What is an example of the probability distribution function that does not have a density function?
Probability distribution function that does not have a density function
-
2Any discrete probability distribution, such as the one that picks an integer between 1 and 10 (inclusive) with equal probability. – 2012-01-13
-
0Thank you. I should have said the probability distribution on a continuum set. – 2012-01-13
-
0Distribution of waiting time at a queue is an example: there is a non-zero probability that the queue is empty. So the $F_T(t)$ has a jump at $t=0$, i.e. it is not differentiable there, hence does not have density. – 2012-01-13
-
0@user12586: It is still a distribution on $\mathbb R$ -- it just _happens_ never to pick a non-integer. You could also take something like "pick the number 0 with probability 1/2, otherwise pick from a normal distribution with mean 0 and standard deviation 1". – 2012-01-13
-
1Thank you. I should have said: do we have an example with atomless distributions? – 2012-01-13
-
2See the "devil's staircase" as in this answer: http://math.stackexchange.com/questions/4683/continuous-and-bounded-variation-does-not-imply-absolutely-continuous – 2012-01-13
-
0Thank you very much. So there is a monotone, increasing, but not AC function. – 2012-01-13
-
0@user12586 Yes! Weird isn't it? Actually "non-decreasing" is a bit more accurate than "increasing" since the function is virtually always flat. – 2012-01-13
-
0But can it be said that these functions are non-generic in some sense? – 2012-01-13
2 Answers
About genericity (see the comments), note that every probability distribution $\mu$ on the Borel line may be written uniquely as a sum $\mu=\mu_a+\mu_d+\mu_s$ of measures such that $\mu_a$ is absolutely continuous with respect to Lebesgue measure, $\mu_d$ is discrete and $\mu_s$ is... well, the remaining part.
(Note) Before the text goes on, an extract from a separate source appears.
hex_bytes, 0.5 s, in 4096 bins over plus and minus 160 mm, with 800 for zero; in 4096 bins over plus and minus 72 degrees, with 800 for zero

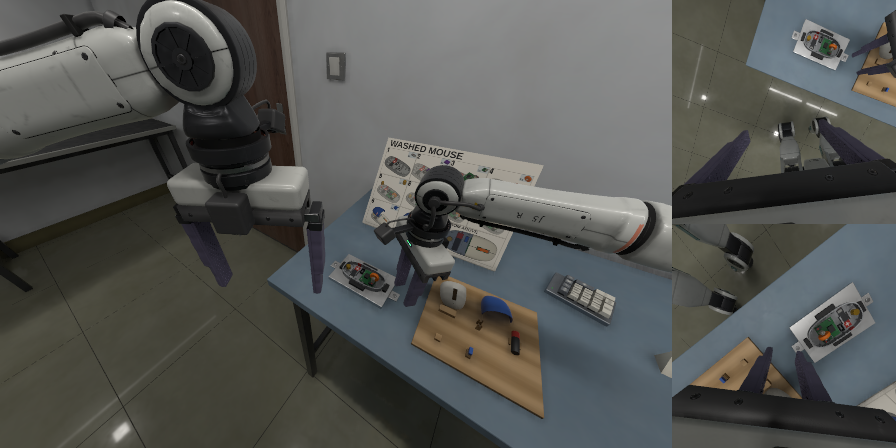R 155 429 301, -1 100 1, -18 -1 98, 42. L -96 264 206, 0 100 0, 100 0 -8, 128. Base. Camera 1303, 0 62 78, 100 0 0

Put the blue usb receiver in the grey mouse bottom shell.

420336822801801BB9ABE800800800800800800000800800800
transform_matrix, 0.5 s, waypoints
Thus, for every Borel set $B$, $\mu_a(B)=\displaystyle\int_Bf(x)\mathrm dx$ for some nonnegative integrable density $f$, $\mu_d(B)=\displaystyle\sum\limits_{n}p_n\cdot[x_n\in B]$ for some finite or infinite sequence $(x_n)_n$ of points of the real line and some sequence $(p_n)_n$ of nonnegative weights. The measure $\mu_a$ is called the densitable part of $\mu$. The measure $\mu_d$ is called the discrete part of $\mu$. The third measure $\mu_s$ is called the singular part of $\mu$ and is somewhat the most mysterious part since $\mu_s$ is atomless AND has no density.
The measures $\mu_a$, $\mu_d$ and $\mu_s$ are mutually singular, in the sense that there exists some disjoint Borel sets $A$, $D$ and $S$ such that $\mu_a(\mathbb R\setminus A)=\mu_d(\mathbb R\setminus D)=\mu_s(\mathbb R\setminus S)=0$. The set $D$ is always discrete, hence at most countable. The set $S$ might be a Cantor set with Lebesgue measure zero.
One sees that, in a sense, probability distribution functions with a density are the opposite of generic, since they correspond to measures $\mu$ such that $\mu_d=\mu_s=0$. And asking that $\mu=\mu_a$ is a bit like asking that a point $(x,y,z)$ in $\mathbb R^3$ is in fact located on the first coordinate axis $y=z=0$...
-
0+1 Actually, [my questions there](http://math.stackexchange.com/q/98916/1281) were sparkled from your reply here: 1. Can singular continuous measures be generalized to a more general measure space than Lebesgue measure space R? 2. The purpose of knowing it is that to what extent the decomposition of a singular measure into a discrete measure and a singular continuous measure exist, wrt some reference measure? – 2012-01-14
Take $f$ to be the Cantor function, then it has no density, but is continuous.